Senin, 2 Februari, 2026

Prof. Rokhmin: Swasembada Pangan Harus Mencakup Protein Hewani

MONITOR, Jakarta – Anggota Komisi IV DPR RI, Prof. Rokhmin Dahuri menegaskan bahwa swasembada pangan nasional tidak hanya berfokus pada pemenuhan karbohidrat, tetapi juga harus mencakup ketersediaan protein hewani yang aman dan berkelanjutan.
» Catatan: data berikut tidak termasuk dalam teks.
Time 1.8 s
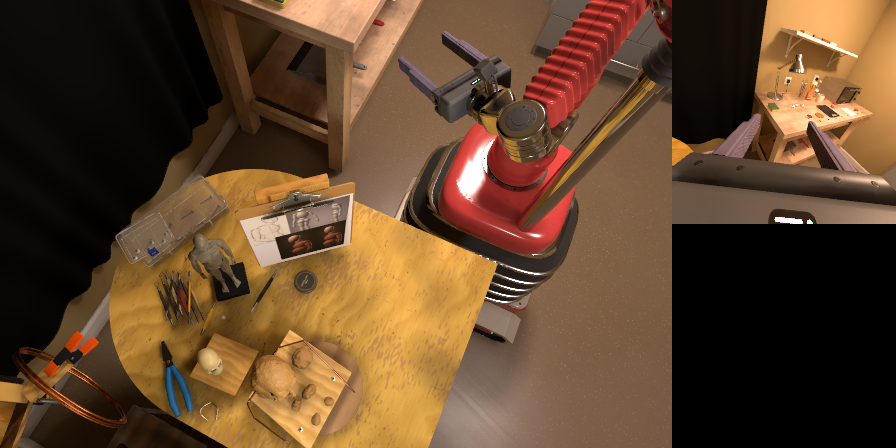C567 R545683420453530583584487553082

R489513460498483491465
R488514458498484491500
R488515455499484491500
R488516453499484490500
Hal tersebut disampaikannya saat kunjungan kerja Komisi IV DPR RI ke Balai Besar Veteriner (BBVet) Wates, Daerah Istimewa Yogyakarta, Jumat (30/1/2026).

Menurut Prof. Rokhmin, swasembada protein, khususnya yang bersumber dari sektor peternakan, merupakan bagian penting dari ketahanan pangan nasional sebagaimana menjadi perhatian Presiden Prabowo. Pemenuhan protein hewani dinilai krusial untuk meningkatkan kualitas sumber daya manusia sekaligus mendukung kesejahteraan peternak.

“Berbicara swasembada pangan itu bukan hanya karbohidrat, tetapi juga swasembada protein. Salah satu sumber protein utama adalah dari ternak,” ujarnya.

Ia menambahkan, swasembada pangan tidak cukup hanya dilihat dari sisi kuantitas produksi, melainkan juga harus menjamin aspek keamanan pangan (food safety). Produk peternakan yang beredar di masyarakat harus dipastikan aman, sehat, dan layak konsumsi.

- Advertisement -

Dalam konteks tersebut, Guru Besar IPB University menilai keberadaan BBVet memiliki peran strategis dalam mendukung sistem pangan nasional, khususnya melalui fungsi pengawasan, pengujian, dan pencegahan penyakit hewan.

Prof. Rokhmin juga mengapresiasi BBVet Wates yang telah ditetapkan sebagai pusat rujukan veteriner untuk kawasan ASEAN. Selain itu, sertifikat yang diterbitkan oleh BBVet Wates disebut telah mendapat pengakuan di tingkat internasional.

“Ini menunjukkan bahwa kapasitas dan kualitas kerja BBVet Wates sudah diakui secara global. Dalam konteks ini, kinerjanya cukup bagus dan patut kita syukuri,” katanya.

Meski demikian, ia menekankan pentingnya penguatan peran balai veteriner agar semakin optimal dalam mendukung swasembada protein hewani dan ketahanan pangan nasional ke depan.